Тогда ее утвердили на главную роль в первой картине. Она поразительно быстро менялась. Кто-то ей очень ловко внушил, что люди искусства — это совсем особенные люди. Эта мысль успокаивала ее с каждым днем, от ее трепетности не осталось и следа.
Как-то в воскресенье мы плохо договорились с ней, и я поехал в Переделкино показывать одному писателю свои очередные упражнения. Пока он читал, я лежал под его машиной и подкручивал там гайки. Это был своеобразный обмен любезностями. А мне нравилось лежать под его машиной, здесь было все, что требовалось по воскресеньям: близкий запах машины, и далекий запах травы, и тишина, подмосковная тишина. Только лопались в воздухе звуковые барьеры, только нежно погромыхивала электричка, только свистел «ТУ-104», поднявшийся с Внуковского аэродрома, только сентиментально стрекотали вертолеты.
В тот раз тишина нарушилась смехом. Я выглянул из-под машины и за забором увидел Таню в компании каких-то юнцов. Наверное, там были и другие девушки, может быть, даже знакомые, но мне показалось, что она там одна среди хохочущего сброда восемнадцатилетних мальчишек…

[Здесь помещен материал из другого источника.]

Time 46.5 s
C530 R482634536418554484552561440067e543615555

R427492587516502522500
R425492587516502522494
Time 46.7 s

На Киевском вокзале в киоске продавались Танины карточки. Школьницы покупали их. Какой-то сопляк покрутил карточку в руках и сказал:
— Будь здоров девочка!
Это был первый приступ ревности. Такой ревности, когда трогаешься рассудком, когда воешь по вечерам от смертной тоски, когда милое тебе существо, словно привидение, проносится у тебя перед глазами в безумном порнографическом клубке.

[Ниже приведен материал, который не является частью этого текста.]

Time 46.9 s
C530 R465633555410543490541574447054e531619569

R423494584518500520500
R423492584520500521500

Потом все это прошло, дикость моя. Я был чудовищно несправедлив, я просто не понимал ее, не понимал людей искусства. Я снял комнату в Ильинке и стал хорошо и много писать. Вечерние электрички с расфуфыренными подмосковными девицами и лихими «малаховскими ребятами», правда, волновали меня, манили в таинственные дали, в Кратово, под сень парка железнодорожников, где грохотали доморощенные рок-н-роллы, но в вечернем небе появлялись пузатые быковские самолеты, раскорякой шли на посадку, и я торопился к своему шаткому столу.

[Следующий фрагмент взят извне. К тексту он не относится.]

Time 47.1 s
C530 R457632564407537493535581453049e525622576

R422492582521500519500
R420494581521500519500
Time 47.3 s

Кажется, я начинал понимать секрет: надо работать без утайки, я не должен бояться бумаги — это самый близкий мой друг. Все, что я скрою, обязательно вылезет потом, но уже в смешном, окарикатуренном виде. В конце концов писательство — это то, что прежде всего нужно мне самому, то, что помогает мне, каждую минуту сжимает в энергетический ком, и я не должен хитрить в этом деле. Лицом к лицу с бумагой я не должен стыдиться самого себя — ни своей глупости, ни своих так называемых сантиментов. Я простой человек, имеющий отношение ко всем прохожим и проезжим, я такой же, как все они. И я им нужен — вот в чем штука, без этого дело не пойдет.